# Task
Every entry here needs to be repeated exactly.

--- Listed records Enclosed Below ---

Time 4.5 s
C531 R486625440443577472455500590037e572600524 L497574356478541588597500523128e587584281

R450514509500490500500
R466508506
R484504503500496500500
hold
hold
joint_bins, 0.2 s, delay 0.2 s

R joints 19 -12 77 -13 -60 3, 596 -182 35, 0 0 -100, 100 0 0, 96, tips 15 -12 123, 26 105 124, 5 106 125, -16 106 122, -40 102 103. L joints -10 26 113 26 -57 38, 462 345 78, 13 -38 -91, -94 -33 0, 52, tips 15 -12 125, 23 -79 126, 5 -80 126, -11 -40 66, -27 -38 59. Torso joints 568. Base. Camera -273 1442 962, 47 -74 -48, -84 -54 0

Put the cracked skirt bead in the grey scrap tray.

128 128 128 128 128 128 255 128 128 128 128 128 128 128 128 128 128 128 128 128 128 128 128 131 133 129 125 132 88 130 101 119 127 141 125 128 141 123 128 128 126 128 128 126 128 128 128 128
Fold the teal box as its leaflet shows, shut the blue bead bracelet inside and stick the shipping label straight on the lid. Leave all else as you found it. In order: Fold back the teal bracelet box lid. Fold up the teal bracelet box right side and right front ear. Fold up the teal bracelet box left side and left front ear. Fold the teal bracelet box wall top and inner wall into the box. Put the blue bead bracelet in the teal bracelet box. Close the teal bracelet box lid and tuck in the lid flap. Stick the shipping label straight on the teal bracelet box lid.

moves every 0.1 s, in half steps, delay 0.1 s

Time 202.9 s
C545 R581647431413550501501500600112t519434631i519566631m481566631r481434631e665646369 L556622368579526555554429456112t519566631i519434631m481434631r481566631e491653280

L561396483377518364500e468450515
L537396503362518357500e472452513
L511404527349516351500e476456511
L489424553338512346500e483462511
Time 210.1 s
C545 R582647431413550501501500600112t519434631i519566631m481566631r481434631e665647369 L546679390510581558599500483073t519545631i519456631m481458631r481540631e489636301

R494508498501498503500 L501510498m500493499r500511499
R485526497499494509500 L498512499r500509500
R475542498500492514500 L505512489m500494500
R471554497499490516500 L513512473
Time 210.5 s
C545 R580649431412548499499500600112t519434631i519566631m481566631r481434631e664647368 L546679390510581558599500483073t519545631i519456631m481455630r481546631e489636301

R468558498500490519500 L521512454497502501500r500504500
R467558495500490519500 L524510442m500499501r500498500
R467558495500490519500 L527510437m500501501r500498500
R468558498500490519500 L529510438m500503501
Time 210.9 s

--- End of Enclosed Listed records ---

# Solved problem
Time 4.5 s
C531 R486625440443577472455500590037e572600524 L497574356478541588597500523128e587584281

R450514509500490500500
R466508506
R484504503500496500500
hold
hold
joint_bins, 0.2 s, delay 0.2 s

R joints 19 -12 77 -13 -60 3, 596 -182 35, 0 0 -100, 100 0 0, 96, tips 15 -12 123, 26 105 124, 5 106 125, -16 106 122, -40 102 103. L joints -10 26 113 26 -57 38, 462 345 78, 13 -38 -91, -94 -33 0, 52, tips 15 -12 125, 23 -79 126, 5 -80 126, -11 -40 66, -27 -38 59. Torso joints 568. Base. Camera -273 1442 962, 47 -74 -48, -84 -54 0

Put the cracked skirt bead in the grey scrap tray.

128 128 128 128 128 128 255 128 128 128 128 128 128 128 128 128 128 128 128 128 128 128 128 131 133 129 125 132 88 130 101 119 127 141 125 128 141 123 128 128 126 128 128 126 128 128 128 128
Fold the teal box as its leaflet shows, shut the blue bead bracelet inside and stick the shipping label straight on the lid. Leave all else as you found it. In order: Fold back the teal bracelet box lid. Fold up the teal bracelet box right side and right front ear. Fold up the teal bracelet box left side and left front ear. Fold the teal bracelet box wall top and inner wall into the box. Put the blue bead bracelet in the teal bracelet box. Close the teal bracelet box lid and tuck in the lid flap. Stick the shipping label straight on the teal bracelet box lid.

moves every 0.1 s, in half steps, delay 0.1 s

Time 202.9 s
C545 R581647431413550501501500600112t519434631i519566631m481566631r481434631e665646369 L556622368579526555554429456112t519566631i519434631m481434631r481566631e491653280

L561396483377518364500e468450515
L537396503362518357500e472452513
L511404527349516351500e476456511
L489424553338512346500e483462511
Time 210.1 s
C545 R582647431413550501501500600112t519434631i519566631m481566631r481434631e665647369 L546679390510581558599500483073t519545631i519456631m481458631r481540631e489636301

R494508498501498503500 L501510498m500493499r500511499
R485526497499494509500 L498512499r500509500
R475542498500492514500 L505512489m500494500
R471554497499490516500 L513512473
Time 210.5 s
C545 R580649431412548499499500600112t519434631i519566631m481566631r481434631e664647368 L546679390510581558599500483073t519545631i519456631m481455630r481546631e489636301

R468558498500490519500 L521512454497502501500r500504500
R467558495500490519500 L524510442m500499501r500498500
R467558495500490519500 L527510437m500501501r500498500
R468558498500490519500 L529510438m500503501
Time 210.9 s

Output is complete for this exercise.